Le parole di Danilo Gatto hanno rotto l’incantesimo retorico della commemorazione: hanno riportato la politica al suo significato più vero, quello che Ledda non ha mai tradito.
Giorgio Gemelli, già presidente della Lega delle Cooperative, ha ricordato il ruolo pionieristico di Ledda nello sviluppo della cooperazione sociale, in tempi in cui non era ancora parola di moda, ma strumento reale di riscatto.
Memoria, coraggio e lotta: la voce dei compagni e il testimone ai figli
Carmelo Sanzi, ex segretario del PCI di Taverna, ha raccontato un episodio tenero e familiare: Quirino invitato all’improvviso a cena in una casa di compagni, lasciando una madre imbarazzata e felice di ospitare un “onorevole”. Ma anche l’altra faccia del coraggio: la notte dell’attentato dinamitardo, la paura per i giovani della cooperativa che dormivano vicini. «La sua prima preoccupazione era per gli altri. Sempre».

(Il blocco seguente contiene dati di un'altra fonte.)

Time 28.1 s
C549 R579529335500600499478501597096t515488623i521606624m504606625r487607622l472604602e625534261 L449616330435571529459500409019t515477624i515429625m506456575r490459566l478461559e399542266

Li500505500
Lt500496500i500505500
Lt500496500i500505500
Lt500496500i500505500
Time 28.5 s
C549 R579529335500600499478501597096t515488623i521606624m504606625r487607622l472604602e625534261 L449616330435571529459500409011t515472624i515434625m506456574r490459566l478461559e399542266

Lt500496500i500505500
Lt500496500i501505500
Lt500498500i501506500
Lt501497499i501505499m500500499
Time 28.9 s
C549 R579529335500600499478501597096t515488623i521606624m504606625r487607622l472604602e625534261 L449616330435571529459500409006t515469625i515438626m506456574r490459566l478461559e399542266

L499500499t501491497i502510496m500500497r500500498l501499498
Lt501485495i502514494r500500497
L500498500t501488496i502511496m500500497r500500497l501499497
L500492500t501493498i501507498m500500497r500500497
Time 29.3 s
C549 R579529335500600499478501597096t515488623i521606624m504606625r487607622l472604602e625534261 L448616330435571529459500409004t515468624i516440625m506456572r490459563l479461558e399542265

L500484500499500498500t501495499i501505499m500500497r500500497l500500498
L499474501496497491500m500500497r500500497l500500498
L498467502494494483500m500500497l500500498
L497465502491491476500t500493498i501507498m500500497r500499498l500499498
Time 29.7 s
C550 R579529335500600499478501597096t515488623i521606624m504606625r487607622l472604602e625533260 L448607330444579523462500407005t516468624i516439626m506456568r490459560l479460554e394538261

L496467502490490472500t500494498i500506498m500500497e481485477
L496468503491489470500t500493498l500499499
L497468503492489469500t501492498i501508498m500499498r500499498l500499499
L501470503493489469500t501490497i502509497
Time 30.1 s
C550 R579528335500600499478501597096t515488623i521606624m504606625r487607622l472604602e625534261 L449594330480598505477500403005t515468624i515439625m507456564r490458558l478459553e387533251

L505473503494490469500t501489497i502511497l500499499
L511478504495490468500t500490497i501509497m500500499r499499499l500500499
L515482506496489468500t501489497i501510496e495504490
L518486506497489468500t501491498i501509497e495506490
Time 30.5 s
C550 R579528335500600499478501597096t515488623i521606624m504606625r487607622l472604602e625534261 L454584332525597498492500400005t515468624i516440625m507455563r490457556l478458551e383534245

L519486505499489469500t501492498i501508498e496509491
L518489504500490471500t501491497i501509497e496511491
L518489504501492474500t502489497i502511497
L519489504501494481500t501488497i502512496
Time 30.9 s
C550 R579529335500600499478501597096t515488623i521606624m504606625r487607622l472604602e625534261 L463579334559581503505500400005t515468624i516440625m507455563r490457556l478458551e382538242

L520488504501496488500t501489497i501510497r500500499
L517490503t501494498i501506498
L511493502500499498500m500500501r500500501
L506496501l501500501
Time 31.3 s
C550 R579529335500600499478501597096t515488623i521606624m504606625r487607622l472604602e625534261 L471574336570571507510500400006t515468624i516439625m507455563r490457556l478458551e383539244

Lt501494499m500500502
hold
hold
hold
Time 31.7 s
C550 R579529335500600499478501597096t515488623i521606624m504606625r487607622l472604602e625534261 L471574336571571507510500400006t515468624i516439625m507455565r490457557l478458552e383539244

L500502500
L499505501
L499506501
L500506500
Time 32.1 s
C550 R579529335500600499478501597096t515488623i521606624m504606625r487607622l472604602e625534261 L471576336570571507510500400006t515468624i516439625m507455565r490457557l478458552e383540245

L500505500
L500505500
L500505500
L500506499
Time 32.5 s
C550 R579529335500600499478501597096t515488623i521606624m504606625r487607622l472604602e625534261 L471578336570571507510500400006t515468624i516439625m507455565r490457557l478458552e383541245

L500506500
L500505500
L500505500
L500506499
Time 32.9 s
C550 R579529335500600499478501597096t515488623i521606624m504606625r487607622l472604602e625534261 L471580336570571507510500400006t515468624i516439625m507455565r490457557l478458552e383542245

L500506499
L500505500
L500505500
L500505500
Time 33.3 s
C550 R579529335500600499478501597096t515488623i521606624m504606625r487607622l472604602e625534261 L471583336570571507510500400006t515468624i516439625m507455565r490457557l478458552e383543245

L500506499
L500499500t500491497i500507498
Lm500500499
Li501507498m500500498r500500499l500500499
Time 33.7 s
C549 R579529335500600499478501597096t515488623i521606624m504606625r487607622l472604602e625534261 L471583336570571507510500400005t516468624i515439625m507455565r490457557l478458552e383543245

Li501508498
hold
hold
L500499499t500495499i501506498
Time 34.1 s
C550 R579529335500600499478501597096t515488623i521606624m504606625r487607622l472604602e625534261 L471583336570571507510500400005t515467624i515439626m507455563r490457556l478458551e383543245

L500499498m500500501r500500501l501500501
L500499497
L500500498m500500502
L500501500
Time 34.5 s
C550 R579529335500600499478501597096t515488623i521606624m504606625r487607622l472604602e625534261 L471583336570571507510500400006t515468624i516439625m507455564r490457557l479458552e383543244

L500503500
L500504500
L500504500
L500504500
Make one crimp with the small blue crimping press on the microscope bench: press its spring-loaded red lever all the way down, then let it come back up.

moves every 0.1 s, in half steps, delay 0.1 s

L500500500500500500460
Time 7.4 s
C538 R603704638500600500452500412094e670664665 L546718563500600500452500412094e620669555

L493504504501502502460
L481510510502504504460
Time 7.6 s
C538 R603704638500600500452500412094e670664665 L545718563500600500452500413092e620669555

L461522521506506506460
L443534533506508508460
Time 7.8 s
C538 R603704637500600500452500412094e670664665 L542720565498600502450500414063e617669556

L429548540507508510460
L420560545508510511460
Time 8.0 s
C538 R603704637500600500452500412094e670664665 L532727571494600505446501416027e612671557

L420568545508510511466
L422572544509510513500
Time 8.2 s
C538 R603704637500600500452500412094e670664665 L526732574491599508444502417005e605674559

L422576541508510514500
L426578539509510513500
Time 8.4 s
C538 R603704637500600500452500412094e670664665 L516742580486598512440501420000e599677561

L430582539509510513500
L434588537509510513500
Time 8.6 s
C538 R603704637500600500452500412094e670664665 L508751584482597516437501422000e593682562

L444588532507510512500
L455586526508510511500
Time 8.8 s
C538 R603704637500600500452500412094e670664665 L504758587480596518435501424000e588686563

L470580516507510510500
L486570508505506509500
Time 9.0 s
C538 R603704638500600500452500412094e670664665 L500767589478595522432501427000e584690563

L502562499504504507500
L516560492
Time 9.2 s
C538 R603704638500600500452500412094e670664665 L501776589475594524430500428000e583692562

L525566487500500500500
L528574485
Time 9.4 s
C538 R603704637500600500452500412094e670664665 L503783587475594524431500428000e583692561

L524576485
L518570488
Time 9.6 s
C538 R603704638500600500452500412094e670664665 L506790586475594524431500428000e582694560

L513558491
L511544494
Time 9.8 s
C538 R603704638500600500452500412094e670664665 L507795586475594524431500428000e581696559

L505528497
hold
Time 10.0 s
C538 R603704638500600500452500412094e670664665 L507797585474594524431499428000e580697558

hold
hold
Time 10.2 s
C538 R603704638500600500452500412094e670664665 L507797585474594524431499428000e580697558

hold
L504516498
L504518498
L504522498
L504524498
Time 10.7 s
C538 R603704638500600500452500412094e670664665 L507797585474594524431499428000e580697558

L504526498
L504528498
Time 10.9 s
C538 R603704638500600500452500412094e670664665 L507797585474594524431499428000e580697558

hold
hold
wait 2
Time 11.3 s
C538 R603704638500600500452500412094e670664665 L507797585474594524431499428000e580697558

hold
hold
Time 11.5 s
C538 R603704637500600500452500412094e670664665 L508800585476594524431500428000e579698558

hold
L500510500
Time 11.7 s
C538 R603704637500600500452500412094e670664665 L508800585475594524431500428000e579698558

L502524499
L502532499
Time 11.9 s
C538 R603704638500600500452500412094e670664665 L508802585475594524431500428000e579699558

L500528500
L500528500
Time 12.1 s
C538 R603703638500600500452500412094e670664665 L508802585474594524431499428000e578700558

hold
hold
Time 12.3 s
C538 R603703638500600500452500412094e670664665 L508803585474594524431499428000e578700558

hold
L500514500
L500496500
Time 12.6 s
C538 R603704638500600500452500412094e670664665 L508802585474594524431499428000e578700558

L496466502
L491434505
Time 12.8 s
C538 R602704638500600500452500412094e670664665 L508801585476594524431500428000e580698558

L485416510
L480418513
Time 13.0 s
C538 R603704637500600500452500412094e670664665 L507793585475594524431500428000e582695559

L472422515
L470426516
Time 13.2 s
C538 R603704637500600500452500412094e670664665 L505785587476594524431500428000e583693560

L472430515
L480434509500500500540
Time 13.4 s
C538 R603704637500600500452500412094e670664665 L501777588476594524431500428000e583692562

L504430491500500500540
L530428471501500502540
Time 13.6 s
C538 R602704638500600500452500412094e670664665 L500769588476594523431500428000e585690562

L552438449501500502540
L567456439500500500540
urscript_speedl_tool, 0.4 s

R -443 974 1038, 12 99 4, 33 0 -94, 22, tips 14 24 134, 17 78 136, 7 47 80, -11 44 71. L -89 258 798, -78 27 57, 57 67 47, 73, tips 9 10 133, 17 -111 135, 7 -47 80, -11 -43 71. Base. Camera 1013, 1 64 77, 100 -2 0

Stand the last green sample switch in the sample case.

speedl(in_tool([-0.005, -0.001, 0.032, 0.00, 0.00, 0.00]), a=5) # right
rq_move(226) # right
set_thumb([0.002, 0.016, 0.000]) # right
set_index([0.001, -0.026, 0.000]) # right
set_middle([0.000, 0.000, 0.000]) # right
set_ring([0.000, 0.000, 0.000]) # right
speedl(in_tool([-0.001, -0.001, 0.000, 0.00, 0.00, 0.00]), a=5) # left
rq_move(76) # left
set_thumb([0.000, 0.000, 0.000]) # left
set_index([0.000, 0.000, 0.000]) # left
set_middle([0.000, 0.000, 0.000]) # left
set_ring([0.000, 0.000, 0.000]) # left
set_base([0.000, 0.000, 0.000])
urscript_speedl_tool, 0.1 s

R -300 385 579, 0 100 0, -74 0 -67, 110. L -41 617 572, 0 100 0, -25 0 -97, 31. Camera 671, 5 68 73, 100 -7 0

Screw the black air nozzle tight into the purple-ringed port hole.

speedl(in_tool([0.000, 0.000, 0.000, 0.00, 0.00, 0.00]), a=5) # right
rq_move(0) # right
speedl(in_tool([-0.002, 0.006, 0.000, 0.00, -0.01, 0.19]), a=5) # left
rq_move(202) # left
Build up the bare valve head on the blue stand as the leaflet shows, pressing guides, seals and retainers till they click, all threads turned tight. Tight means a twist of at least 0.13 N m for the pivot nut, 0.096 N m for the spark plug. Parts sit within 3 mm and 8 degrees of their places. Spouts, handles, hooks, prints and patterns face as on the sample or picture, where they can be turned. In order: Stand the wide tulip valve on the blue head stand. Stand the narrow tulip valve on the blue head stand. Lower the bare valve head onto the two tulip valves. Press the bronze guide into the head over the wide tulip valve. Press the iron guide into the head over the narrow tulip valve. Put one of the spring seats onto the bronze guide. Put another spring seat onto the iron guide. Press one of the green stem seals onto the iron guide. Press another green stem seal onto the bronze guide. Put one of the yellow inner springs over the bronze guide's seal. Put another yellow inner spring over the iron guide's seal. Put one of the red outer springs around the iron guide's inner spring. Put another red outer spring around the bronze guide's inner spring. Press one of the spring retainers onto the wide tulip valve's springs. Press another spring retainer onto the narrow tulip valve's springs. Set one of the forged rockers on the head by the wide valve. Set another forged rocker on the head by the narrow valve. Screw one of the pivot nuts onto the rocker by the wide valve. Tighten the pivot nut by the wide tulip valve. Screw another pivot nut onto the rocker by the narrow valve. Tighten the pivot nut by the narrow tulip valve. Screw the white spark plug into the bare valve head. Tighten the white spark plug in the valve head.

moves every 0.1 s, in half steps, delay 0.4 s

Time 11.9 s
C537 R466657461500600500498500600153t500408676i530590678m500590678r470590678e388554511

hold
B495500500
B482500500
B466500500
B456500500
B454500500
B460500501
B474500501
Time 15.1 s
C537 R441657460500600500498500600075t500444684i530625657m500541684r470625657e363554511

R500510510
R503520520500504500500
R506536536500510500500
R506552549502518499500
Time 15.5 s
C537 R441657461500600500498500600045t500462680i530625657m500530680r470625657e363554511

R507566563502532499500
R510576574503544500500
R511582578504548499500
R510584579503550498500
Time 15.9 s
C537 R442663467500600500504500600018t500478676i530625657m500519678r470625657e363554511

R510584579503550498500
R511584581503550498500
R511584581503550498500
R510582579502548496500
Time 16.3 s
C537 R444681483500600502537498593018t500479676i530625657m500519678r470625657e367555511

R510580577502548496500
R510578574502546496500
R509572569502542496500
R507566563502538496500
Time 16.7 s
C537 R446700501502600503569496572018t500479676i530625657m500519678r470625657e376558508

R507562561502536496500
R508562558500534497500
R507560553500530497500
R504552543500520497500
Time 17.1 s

Tommaso Chiodo, militante comunista, ha ricordato invece un Ledda visionario e strategico, che già nel 1976 chiedeva lo smantellamento dei consorzi di bonifica e puntava tutto sullo sviluppo della zootecnia calabrese come volano per l’economia: «Parlava di modernizzazione senza colpire i salari. Una lezione che la sinistra di oggi ha dimenticato».
Memoria personale, memoria collettiva
A intervenire nel corso della serata anche Filippo Veltri, giornalista e già responsabile dell’ANSA Calabria, firma storica de l’Unità, che ha voluto distinguere tra memoria personale e memoria collettiva:
«Ricordare Quirino è anche un fatto intimo. Ma esiste una memoria più ampia, che riguarda il contributo che ha dato alla storia sociale e politica della Calabria. Insieme a lui — ha raccontato — curammo un libro sui braccianti calabresi, che venne pubblicato da Rosario Rubbettino. Fu il primo libro in assoluto edito dalla casa editrice Rubbettino, e anche per questo ha un valore simbolico oltre che storico.»

Una testimonianza che restituisce ancora una volta la profondità dell’impegno culturale di Ledda, capace di trasformare ogni esperienza militante in documento civile e strumento di conoscenza.
A chiudere, Gianni Speranza, ex sindaco di Lamezia Terme, che ha riportato la commemorazione su un piano più esistenziale: «Era elegante, estroverso, un fratello maggiore per noi giovani comunisti. Ha saputo unire il mondo dei braccianti e quello degli studenti, senza mai dimenticare che la politica è collettivo, non carriera».
Infine, la parola è andata al figlio, Giuseppe Ledda, sindacalista come il padre. Le sue parole sono state un testamento:

«Mio padre non ha lasciato soldi, case, privilegi. Ha lasciato una sola cosa: il diritto di camminare a testa alta. Non si è mai venduto. Non ha mai ceduto. Ha fatto politica con le mani, con la testa, con il cuore. E oggi, se fosse vivo, avrebbe 84 anni e sarebbe ancora in giro per i comuni calabresi, a raccogliere firme per un’Italia più giusta.»
La sala si è stretta nel silenzio, con la consapevolezza che Quirino Ledda non è una figura del passato. È una domanda che continua: dove sei, compagno? E dove siamo noi?